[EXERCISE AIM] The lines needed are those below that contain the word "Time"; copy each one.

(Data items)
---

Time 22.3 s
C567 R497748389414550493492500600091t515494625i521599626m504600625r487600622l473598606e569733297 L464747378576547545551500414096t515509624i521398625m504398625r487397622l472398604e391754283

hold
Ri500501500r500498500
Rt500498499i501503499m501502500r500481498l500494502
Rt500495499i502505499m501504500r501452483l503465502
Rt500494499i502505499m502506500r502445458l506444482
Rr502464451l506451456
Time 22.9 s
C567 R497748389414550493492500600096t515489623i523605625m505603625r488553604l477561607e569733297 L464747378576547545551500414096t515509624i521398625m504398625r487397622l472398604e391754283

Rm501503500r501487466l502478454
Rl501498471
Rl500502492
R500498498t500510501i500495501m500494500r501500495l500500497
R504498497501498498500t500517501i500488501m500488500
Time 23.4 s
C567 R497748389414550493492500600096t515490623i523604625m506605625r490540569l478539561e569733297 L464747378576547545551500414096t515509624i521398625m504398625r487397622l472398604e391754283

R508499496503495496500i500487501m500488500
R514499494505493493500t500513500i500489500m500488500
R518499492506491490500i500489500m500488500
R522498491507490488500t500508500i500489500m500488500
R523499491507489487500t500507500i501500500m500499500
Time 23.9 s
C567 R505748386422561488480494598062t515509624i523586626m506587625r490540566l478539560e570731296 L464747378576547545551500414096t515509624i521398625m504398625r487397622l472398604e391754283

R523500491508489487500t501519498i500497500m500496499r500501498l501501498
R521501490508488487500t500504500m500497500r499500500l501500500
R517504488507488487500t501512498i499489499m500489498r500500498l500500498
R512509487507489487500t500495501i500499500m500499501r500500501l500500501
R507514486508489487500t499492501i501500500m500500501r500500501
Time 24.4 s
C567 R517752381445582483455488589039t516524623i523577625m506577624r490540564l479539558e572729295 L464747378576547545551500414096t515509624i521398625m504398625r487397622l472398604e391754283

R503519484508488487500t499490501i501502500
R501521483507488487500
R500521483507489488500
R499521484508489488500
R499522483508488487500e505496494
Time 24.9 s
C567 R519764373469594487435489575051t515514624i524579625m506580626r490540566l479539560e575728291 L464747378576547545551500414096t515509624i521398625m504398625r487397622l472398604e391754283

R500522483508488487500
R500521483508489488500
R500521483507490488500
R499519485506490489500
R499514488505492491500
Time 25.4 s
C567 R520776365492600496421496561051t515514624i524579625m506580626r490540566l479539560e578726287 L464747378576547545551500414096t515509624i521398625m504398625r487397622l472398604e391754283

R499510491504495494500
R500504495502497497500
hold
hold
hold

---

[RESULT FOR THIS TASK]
Time 22.3 s
Time 22.9 s
Time 23.4 s
Time 23.9 s
Time 24.4 s
Time 24.9 s
Time 25.4 s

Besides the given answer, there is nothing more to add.